แชร์

CHAPTER 4: Pressure in the Veins

ผู้เขียน: Maria_starling
last update ปรับปรุงล่าสุด: 2025-10-20 15:56:10

Elias’s POV

I didn’t go straight to my dorm.

That would’ve made it too traceable. Predictability got you killed faster than weakness in a place like this. Instead, I cut through the east mezzanine, passing a glass overlook where lower ranks ran obstacle drills two floors down.

None of them looked up. Good. Attention was a weakness.

My boots made no sound as I moved into the elite housing wing private quarters for the top fifteen, isolated from the general dormitories. Fewer eyes. Fewer questions. But the scrutiny here was sharper, quieter, better dressed.

The hallway lights shifted with motion sensors, casting long shadows across the polished concrete. A maid-bot rolled past with a basket of pressed uniforms. Two third-rank trainees exited a room ahead, speaking in low tones. Their conversation halted the moment they saw me.

Not out of respect. Out of wariness.

My door unlocked at my wrist scan. I stepped inside and sealed it behind me.

Silence.

No roommate, no cameras in the private suites, but surveillance was never really gone. The academy tracked movement through doors, pulse readings through SmartWeave uniforms, time stamps for showers, meals, training blocks. Anything could trigger a red flag with the wrong number in the wrong column.

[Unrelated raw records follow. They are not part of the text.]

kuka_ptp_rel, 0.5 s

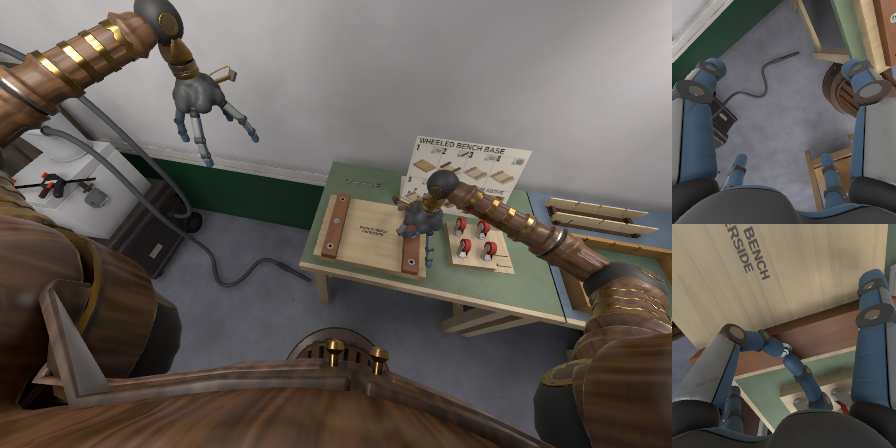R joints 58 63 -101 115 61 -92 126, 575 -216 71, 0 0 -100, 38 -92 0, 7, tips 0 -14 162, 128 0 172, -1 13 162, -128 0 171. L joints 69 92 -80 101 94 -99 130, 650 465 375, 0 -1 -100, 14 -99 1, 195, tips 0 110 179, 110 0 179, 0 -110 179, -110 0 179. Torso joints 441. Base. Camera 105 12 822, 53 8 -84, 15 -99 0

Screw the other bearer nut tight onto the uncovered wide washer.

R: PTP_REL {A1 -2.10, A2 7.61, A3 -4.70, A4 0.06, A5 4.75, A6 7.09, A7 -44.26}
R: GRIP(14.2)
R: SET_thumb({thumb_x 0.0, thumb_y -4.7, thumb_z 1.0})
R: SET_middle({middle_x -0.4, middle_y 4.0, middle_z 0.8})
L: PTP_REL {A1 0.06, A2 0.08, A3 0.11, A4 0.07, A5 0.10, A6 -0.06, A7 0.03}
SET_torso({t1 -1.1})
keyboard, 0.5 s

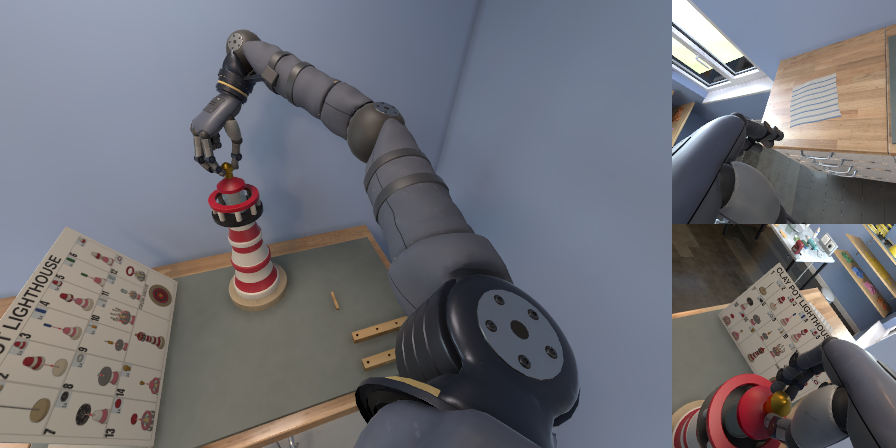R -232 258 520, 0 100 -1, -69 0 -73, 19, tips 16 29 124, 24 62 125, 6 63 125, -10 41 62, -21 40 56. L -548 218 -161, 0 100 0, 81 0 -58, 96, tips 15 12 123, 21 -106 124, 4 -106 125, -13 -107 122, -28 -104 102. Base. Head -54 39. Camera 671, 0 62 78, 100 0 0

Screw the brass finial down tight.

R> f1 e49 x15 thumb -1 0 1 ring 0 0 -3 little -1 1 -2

I stripped the training jacket and crossed to the wall cabinet. My reflection in the metal panel stared back, eyes too sharp, shoulders too tight, expression too calm.

A perfect Alpha.

A perfect lie.

I keyed the false compartment open. Inside were two vials left of my mother’s formula and a modified injector wrapped in gauze. I didn’t take another dose yet, I couldn’t risk doubling so soon but I ran my thumb over the glass just to feel something real.

Ronan had been outside the med wing.

Not by coincidence.

He hadn’t confronted me. He hadn’t called attention. He’d just… been there. A silent radius of pressure with eyes that didn’t miss cracks.

I closed the cabinet and pulled on a fresh uniform top, scanning the embedded data strip in the collar. No alerts yet. No summons. That meant the suppressant hadn’t tripped any sensors.

Not yet.

A chime from the wall console broke the stillness.

FIELD ROTATION BRIEFING; TOP RANKS ONLY.

ASSEMBLY IN TACTICAL HALL SEVEN.

IN FIVE MINUTES.

Perfect timing.

Which meant off-site combat assignments, team-based missions, and worst of all, proximity. Close quarters. Shared transport. Overnight barracks. No locked doors. No private syringes unless you wanted someone to walk in while the needle was still in your vein.

I secured the collar, fixed the cuffs, checked the wristband. One glance in the panel-mirror to verify the mask was seamless.

Emotionless. Bored. Untouchable.

Then I left.

The upper halls were already shifting with the quiet movement of elites heading to Tactical Hall Seven. I passed Rank 6 and Rank 9 talking in low clipped tones. They fell silent when I approached.

Whispers didn’t bother me.

Suspicion did.

The hall opened into a descending corridor lined with reinforced glass, overlooking the indoor aerial sector where drones were being prepped. Two instructors monitored entry, scanning every trainee who passed through the arch.

One of them, Captain Ives, tracked my approach with the calculating stare of someone who never forgot a face or a mistake.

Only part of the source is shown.